0
0
PandasHow-ToBeginner · 3 min read

How to Use Category dtype in pandas for Efficient Data

Use category dtype in pandas by converting a column with astype('category'). This makes data use less memory and speeds up operations on repeated values.
📐

Syntax

The basic syntax to convert a pandas column to category dtype is:

  • df['column'] = df['column'].astype('category'): Converts the column to category dtype.
  • pd.Categorical(data, categories=..., ordered=...): Creates a categorical object with optional categories and order.
python
df['column'] = df['column'].astype('category')
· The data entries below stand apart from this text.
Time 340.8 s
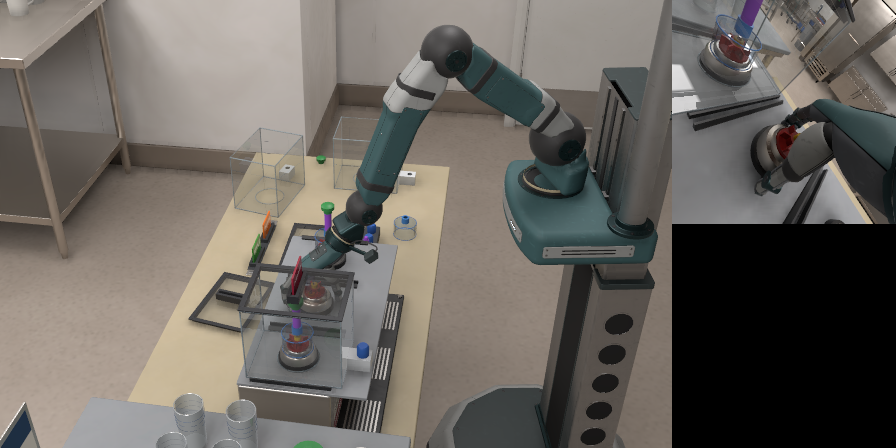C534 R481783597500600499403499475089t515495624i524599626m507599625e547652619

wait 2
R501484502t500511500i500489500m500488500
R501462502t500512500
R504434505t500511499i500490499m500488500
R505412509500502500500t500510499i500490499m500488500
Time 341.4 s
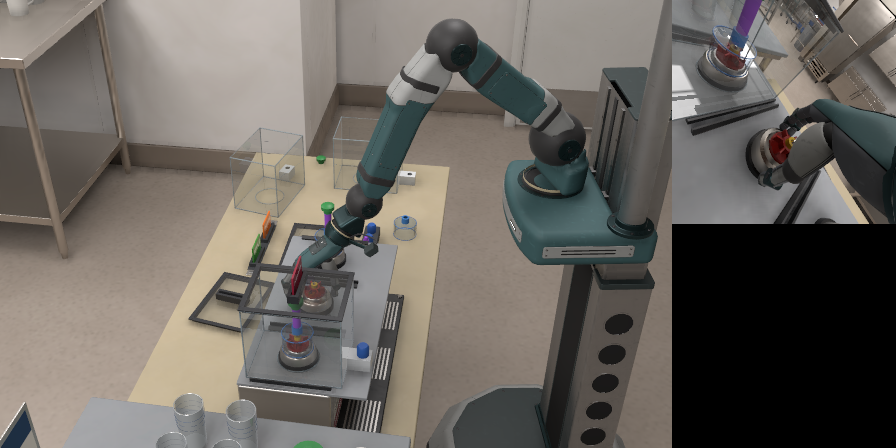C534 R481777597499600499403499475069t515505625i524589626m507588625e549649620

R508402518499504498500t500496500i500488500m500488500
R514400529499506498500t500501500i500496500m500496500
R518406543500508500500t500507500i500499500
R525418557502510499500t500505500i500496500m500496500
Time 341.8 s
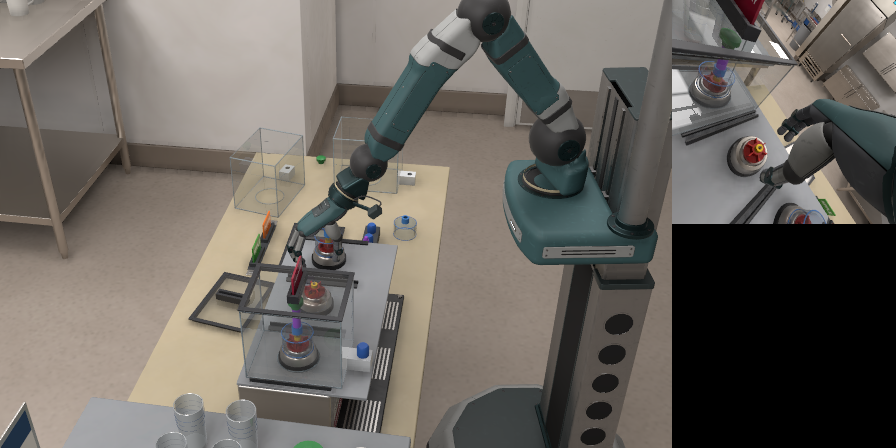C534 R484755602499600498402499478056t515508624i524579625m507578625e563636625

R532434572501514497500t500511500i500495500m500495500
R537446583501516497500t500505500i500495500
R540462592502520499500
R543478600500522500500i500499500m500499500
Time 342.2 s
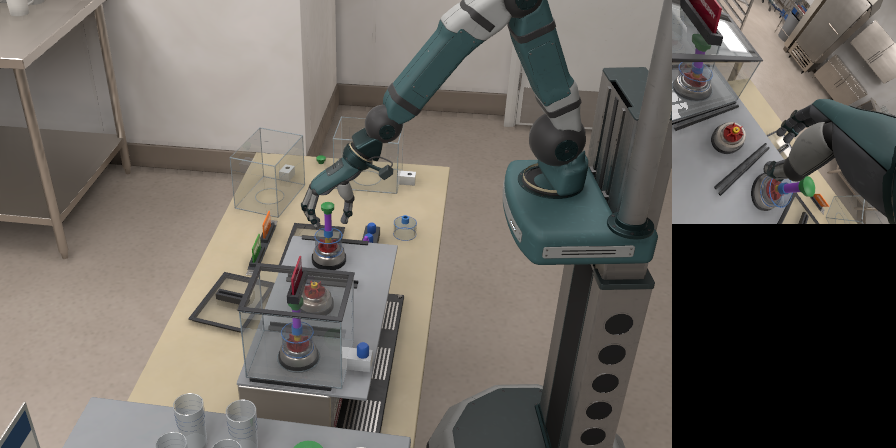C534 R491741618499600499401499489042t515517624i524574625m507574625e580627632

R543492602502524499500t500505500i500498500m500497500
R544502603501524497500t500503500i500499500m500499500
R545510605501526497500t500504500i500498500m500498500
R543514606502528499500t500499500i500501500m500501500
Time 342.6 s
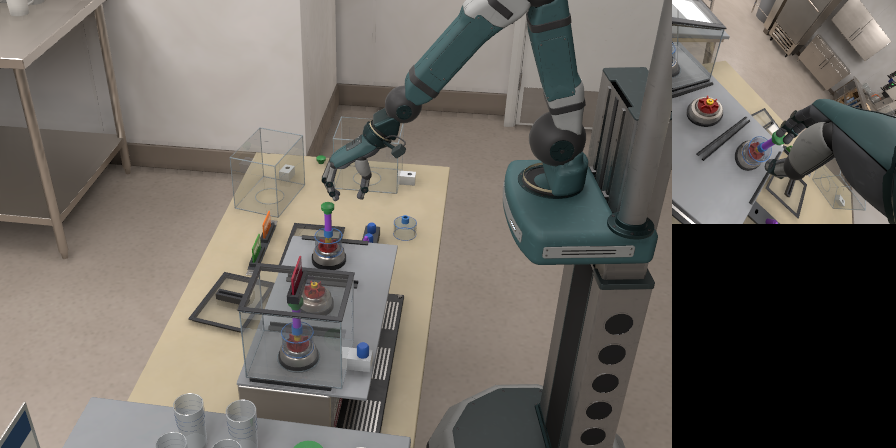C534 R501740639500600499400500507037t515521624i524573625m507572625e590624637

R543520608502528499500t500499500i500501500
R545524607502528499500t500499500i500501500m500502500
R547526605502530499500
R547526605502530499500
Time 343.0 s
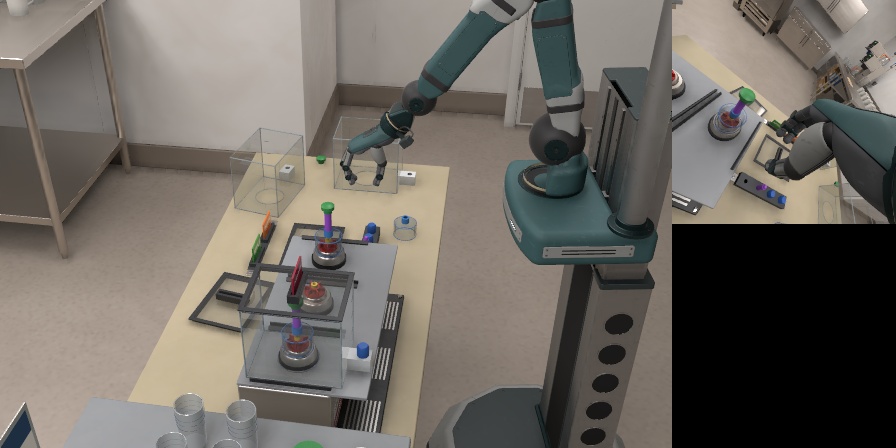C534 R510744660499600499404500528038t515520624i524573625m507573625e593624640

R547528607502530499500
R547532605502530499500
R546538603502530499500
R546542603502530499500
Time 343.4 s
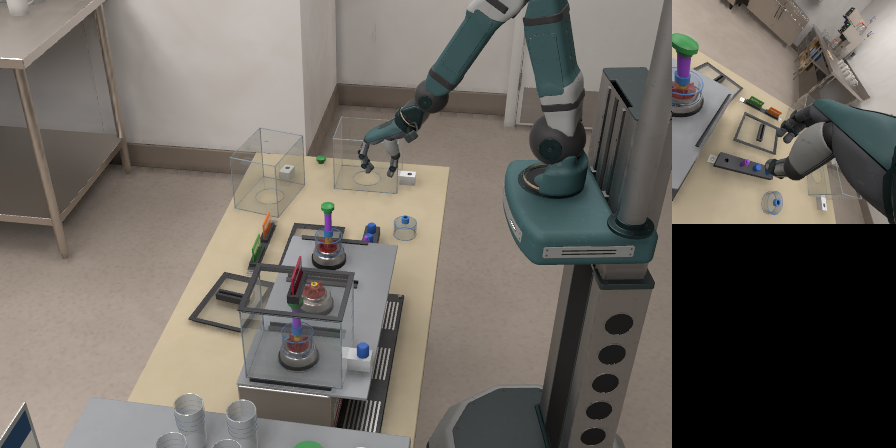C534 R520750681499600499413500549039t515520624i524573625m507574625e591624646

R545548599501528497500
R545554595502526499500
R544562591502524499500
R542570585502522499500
# or create categorical directly
cat = pd.Categorical(['a', 'b', 'a'], categories=['a', 'b', 'c'], ordered=True)
💻

Example

This example shows how to convert a column to category dtype, check memory usage before and after, and see the categories.

python
import pandas as pd

# Create a DataFrame with repeated string values
data = {'fruit': ['apple', 'banana', 'apple', 'orange', 'banana', 'apple']}
df = pd.DataFrame(data)

# Memory usage before conversion
mem_before = df.memory_usage(deep=True).sum()
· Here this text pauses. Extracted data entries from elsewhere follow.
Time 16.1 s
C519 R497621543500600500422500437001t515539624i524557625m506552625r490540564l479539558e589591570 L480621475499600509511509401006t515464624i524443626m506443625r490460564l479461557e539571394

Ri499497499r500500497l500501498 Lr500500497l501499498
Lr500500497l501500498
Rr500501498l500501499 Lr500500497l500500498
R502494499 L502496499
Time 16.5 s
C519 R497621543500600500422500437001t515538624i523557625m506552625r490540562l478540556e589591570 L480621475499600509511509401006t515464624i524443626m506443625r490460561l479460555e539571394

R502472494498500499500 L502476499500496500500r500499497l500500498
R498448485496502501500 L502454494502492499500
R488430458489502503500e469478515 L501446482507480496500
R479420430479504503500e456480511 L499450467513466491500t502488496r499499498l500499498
# Convert 'fruit' column to category dtype
df['fruit'] = df['fruit'].astype('category')

# Memory usage after conversion
mem_after = df.memory_usage(deep=True).sum()

# Show DataFrame info and categories
info = df.info()
categories = df['fruit'].cat.categories

(mem_before, mem_after, categories.tolist())
Output
(240, 144, ['apple', 'banana', 'orange'])
⚠️

Common Pitfalls

Common mistakes when using category dtype include:

  • Not converting columns with many unique values, which can increase overhead.
  • Forgetting to specify ordered=True when order matters (like sizes or ratings).
  • Trying to add new categories without updating the category list.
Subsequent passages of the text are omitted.